By Josh Rouse
Topeka Capital-Journal 

Kansas struggles to manage paddlefish population

 

March 17, 2017



TOPEKA, Kan. (AP) — The paddlefish population offers a unique challenge for wildlife management officials in Kansas — mainly because a majority of the spoonbill caught in Kansas spends most of their lives in other states.

According to Kansas Department of Wildlife, Parks and Tourism fisheries biologist Ben Neely, the largest populations of paddlefish in Kansas come from the Neosho and Marais des Cygnes rivers. Fish from the Neosho River spend most of the year in Oklahoma's Grand Lake before swimming upstream into Kansas to spawn in the spring. In the Marais des Cygnes River, the fish are coming in from Missouri's Truman Reservoir.

"They can go a long ways, they'll go a couple hundred miles no problem," Neely said. "They look for a place where there's oxygenated water. The water has to be ripping pretty good, usually big rocks or a firm bedrock, they'll use those areas to spawn and then they'll go back down into the lake."

Another problem this unique situation creates is that the KDWPT can't access the areas the fish inhabit during their time in Kansas because the rivers in Kansas are privately owned. The only waters that state officials can access without needing landowner permission are the Kansas, Arkansas and Missouri rivers. This presents problems in trying to document the population.

"So one way that we monitor is we have this tagging system on the paddlefish, and it's kind of unique among fisheries in that it's kind of similar to a deer tag or a turkey tag. It's big-game fishing," Neely said. "We have the permit that allows harvest of six fish, and when you catch a fish and you keep it, you have to tag it."

The KDWPT then sends out surveys and uses that data to get an estimate on the number of fish harvested that year, which gives them an idea of what the population looks like and shows what water conditions are like. In Oklahoma, the state's Paddlefish Research Center offers a better idea of what the spoonbill population is like.

"They collect fish from anglers and they process it, where they cut the meat off and bag it and they give it back to anglers as fileted fish," Neely said. "In return, Oklahoma gets the information on the fish — the length, the weight, they can figure out how old the fish is back taking a section of its jaw bone — and most importantly, they get the eggs out of it and they sell that as caviar, so they get money that way."

He said the KDWPT uses that data for fish in the Neosho River. The data shows that a lot of fish were hatched in 1999, and that class of fish is coming up on the end of its lifespan, typically 17-18 years.

"So those fish, if they haven't been caught or died otherwise, they're dying of old age at this point," Neely said. "And that was a concern; that those fish aren't in the system anymore.
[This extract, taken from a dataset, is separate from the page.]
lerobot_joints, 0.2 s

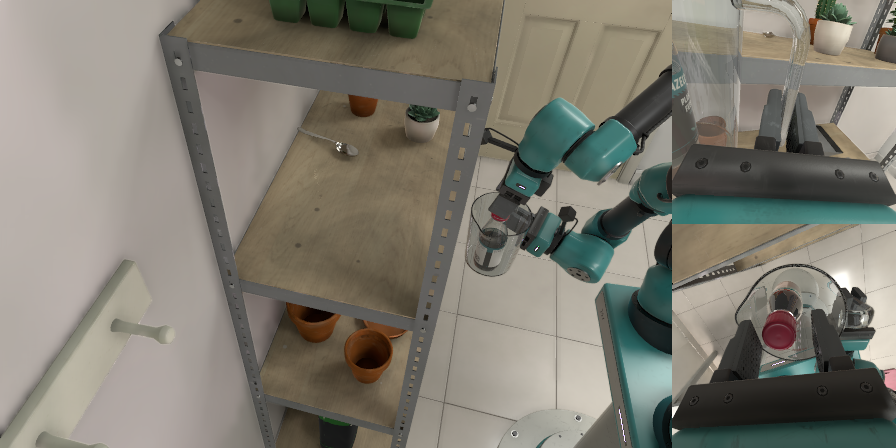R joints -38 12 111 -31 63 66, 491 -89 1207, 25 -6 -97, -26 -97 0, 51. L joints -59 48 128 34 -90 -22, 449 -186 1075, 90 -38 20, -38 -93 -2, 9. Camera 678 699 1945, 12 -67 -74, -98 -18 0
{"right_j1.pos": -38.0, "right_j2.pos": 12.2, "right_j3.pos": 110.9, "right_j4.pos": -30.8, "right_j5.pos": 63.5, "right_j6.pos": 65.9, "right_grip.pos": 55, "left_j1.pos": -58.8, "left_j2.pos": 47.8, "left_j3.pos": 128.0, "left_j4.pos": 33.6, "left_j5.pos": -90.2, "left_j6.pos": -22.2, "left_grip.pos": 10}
"Fortunately, a bunch of fish hatched within the last couple of years and that one looks like it's going to support the system for a while. And those are all naturally reproduced fish, so they spawn on their own and they maintain the population on their own. There aren't many places where they do that."

Alternatively, the fish coming through the Marais des Cygnes River are stocked annually by Missouri officials at Truman Lake, so its numbers are more consistent.

The Topeka Capital-Journal (http://bit.ly/2npTNOV ) reports that Kansas stocks paddlefish in John Redmond Reservoir, and those fish will come through the dam to live in the Neosho River and then swim upstream to the dam in Burlington where there is a snag fishery. Those fish are typically smaller because they're not as old and they're not gaining as much weight as the fish living in reservoirs in Oklahoma. Neely said the state also has stocked them in Tuttle Creek in Manhattan.

"We lack the habitat," Neely said. "Our numbers year-round, we have less than other states. We don't have the consistent stocking program that Missouri does.

"They get a lot of folks that come to Lake of the Ozarks and Truman Reservoir and Tablerock to fish for these things, and we just don't have that big of water in Kansas. Those are 40,000- or 60,000-acre lakes and Milford's our biggest at around 16,000."

He said the state recently collaborated with the Oklahoma Department of Wildlife and Conservation on a project to look at spawning habitat availability to try to identify areas where spawning habitat is sufficient and then try to model the state's bodies of water after those areas by raising or lowering water levels.

Neely offered Grand Lake in Oklahoma as an example of a highly productive system. He said paddlefish grow faster in that body of water than almost anywhere else in the world because of the high availability of food.

"It boggles my mind how a fish can get up to 100 pounds and never eat anything that you can see with a naked eye," Neely said. "It's just really neat how they can do it."